「あー、もうヤダ! なんだって、こんな山道を──!」
『何、御安心召されよ、姫。もう暫くの辛抱にござるよ』
黒い鍔広の尖がり帽子に、黒いローブ。それに身を纏った如何にもな西洋の魔女スタイルの女性。そんな彼女が中世欧州で闊歩したのだとすれば、そのローブの下の全裸に近い黒革の紐水着姿も加味されて、裁判を待つことなく、即座に磔、火炙りの刑執行間違いなしである。
だが、それが彼女の最上位の戦闘服であり、魔術師としての正装──。
その姿こそ、いよいよ本格的に聖杯戦争に参戦するという彼女の意志の表れでもあったのである。
しかし、そんな決意を持ったはずの魔女の口からもたらされるものは文句ばかり。その度に霊体化している彼女のサーヴァントが宥なだめるべくの言葉を探し、または気を紛らわすような声をかけるのである。

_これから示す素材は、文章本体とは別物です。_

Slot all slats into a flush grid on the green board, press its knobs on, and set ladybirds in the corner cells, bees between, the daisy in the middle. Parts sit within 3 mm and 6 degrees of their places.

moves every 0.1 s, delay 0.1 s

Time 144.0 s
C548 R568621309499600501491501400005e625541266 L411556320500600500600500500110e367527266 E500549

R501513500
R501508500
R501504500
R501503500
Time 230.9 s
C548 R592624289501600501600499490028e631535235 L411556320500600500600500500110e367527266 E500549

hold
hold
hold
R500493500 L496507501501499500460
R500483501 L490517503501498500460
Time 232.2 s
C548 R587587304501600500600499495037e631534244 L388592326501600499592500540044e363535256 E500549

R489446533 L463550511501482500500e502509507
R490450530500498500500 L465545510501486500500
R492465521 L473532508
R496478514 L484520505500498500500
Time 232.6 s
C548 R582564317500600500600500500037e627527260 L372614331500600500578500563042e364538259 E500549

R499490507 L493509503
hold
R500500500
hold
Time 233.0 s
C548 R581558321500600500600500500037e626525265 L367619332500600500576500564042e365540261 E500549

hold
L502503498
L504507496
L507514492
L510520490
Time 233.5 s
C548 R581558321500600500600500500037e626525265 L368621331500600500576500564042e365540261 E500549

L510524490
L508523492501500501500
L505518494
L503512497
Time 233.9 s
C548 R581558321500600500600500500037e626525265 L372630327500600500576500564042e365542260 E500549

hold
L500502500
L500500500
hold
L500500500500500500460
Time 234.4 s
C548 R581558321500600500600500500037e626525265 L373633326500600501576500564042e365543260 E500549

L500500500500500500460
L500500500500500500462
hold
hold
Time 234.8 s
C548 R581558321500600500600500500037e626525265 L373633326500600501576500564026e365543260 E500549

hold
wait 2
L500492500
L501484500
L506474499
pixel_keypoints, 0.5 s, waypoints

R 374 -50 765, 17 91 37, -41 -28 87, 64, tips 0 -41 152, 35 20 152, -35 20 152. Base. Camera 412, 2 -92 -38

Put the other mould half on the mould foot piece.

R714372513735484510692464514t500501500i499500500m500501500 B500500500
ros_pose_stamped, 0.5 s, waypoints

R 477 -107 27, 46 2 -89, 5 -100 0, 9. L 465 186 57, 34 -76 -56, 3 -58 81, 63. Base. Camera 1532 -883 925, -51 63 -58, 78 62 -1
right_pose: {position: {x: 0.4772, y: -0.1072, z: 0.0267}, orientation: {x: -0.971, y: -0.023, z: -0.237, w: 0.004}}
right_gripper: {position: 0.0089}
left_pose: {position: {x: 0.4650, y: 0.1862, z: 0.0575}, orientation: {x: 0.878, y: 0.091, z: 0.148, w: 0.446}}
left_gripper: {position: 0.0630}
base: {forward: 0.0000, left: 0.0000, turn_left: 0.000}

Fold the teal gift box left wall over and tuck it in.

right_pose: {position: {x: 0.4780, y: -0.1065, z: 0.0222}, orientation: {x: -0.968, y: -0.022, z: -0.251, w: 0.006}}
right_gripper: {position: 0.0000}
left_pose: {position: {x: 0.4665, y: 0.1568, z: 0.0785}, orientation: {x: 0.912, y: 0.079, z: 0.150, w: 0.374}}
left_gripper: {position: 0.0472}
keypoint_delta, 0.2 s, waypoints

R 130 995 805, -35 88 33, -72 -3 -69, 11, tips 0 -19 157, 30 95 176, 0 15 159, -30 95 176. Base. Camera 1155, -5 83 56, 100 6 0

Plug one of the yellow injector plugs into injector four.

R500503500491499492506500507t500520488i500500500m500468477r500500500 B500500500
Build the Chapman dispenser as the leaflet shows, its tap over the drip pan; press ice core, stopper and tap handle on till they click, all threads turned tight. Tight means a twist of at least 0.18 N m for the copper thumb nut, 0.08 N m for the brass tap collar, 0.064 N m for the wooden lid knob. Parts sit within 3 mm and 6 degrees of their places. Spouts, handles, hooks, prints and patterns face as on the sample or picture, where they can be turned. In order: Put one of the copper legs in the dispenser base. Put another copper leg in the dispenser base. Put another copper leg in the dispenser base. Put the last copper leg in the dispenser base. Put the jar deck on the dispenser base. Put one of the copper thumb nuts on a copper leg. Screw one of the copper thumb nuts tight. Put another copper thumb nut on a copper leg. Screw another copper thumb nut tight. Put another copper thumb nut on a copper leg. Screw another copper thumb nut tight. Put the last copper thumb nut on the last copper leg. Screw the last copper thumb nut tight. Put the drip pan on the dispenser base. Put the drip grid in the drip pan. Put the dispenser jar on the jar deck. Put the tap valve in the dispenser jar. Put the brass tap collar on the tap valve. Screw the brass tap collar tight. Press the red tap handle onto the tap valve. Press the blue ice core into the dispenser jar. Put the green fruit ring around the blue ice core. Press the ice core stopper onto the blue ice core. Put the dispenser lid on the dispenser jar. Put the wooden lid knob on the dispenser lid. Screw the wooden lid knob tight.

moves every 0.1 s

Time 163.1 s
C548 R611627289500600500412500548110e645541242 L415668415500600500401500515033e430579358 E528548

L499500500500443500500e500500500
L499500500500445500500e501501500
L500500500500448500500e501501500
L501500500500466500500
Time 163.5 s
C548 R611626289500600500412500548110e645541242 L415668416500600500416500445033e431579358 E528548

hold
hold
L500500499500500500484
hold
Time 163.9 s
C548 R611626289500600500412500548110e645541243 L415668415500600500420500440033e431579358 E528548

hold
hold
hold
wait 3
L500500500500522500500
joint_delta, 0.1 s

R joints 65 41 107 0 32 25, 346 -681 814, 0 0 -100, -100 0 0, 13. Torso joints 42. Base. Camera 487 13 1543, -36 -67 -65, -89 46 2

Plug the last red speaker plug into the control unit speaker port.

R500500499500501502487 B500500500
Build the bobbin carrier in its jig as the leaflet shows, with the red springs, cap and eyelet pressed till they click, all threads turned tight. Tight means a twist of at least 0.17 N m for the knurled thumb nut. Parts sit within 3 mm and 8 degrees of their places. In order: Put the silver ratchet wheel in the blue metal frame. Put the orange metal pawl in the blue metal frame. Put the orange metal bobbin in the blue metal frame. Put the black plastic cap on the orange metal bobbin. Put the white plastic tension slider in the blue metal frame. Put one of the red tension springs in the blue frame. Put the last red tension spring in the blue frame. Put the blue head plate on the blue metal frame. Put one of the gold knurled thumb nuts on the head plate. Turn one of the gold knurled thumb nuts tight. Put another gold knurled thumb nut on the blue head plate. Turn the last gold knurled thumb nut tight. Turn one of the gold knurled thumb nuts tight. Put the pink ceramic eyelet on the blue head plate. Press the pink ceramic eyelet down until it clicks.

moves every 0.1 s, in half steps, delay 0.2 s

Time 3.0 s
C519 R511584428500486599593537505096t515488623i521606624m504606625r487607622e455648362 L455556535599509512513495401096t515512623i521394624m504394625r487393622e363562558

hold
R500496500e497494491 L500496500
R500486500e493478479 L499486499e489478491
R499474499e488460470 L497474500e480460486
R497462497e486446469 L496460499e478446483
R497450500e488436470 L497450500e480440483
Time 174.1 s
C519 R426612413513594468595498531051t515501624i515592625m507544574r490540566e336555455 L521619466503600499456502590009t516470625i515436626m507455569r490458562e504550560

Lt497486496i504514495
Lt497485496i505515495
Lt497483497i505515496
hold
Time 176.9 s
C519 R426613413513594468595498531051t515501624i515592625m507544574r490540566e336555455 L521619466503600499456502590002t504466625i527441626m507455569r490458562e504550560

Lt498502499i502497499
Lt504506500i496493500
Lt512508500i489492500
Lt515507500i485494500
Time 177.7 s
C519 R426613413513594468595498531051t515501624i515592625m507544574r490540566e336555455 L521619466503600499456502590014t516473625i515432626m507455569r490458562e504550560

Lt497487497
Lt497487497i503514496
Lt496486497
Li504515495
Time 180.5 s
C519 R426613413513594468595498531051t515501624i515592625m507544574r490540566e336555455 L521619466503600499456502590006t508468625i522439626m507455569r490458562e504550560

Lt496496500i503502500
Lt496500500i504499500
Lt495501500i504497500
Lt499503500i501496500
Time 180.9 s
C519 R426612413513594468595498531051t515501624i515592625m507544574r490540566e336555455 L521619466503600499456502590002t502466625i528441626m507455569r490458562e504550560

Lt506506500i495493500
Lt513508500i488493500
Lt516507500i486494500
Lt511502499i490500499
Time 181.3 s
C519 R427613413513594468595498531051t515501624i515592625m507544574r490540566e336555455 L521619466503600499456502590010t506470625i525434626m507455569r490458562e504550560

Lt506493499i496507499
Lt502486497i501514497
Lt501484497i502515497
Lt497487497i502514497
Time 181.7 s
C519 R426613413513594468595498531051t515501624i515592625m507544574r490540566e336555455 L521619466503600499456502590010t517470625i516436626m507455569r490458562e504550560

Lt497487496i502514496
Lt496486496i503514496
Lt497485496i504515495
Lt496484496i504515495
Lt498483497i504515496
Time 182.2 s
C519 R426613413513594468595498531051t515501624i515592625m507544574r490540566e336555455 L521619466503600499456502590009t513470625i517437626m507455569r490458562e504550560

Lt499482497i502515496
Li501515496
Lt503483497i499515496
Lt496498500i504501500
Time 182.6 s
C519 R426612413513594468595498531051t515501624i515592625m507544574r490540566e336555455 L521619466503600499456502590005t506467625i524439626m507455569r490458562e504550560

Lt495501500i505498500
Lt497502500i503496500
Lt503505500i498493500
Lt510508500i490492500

「……アサシン。アンタさぁ、さっきからそれっぽいことしか言ってないじゃない。ねぇ、アンタの“しばらく”って、一体どんだけよ?」
『──ぬ。そ、そうでござるな……? 二、三十ふ──』
「──ハァ!? しばらくなんて、普通、ジョーシキ的に考えて2、3分程度のモンでしょ!? アンタ、ホント、適当なコトばっか言わないでよね! まったく、なんだって私が、こんなシンドイ思いを──!」
だが、結局のところ彼女──アサシンのマスター・中木洋子がそんなものを聞き受けるはずもない。
『ぐぬぬ……申し訳ござらぬ……』
そんな遣り取りは出発して果たして何度目のことだろうか?
決して彼が悪い訳ではない。しかし、またも謝罪の後に言葉に窮するだけのアサシン。謂れのない雑言罵倒に晒されたサンドバック──不可視であるものの、その弱り果てた達磨顔が目に浮かぶようである。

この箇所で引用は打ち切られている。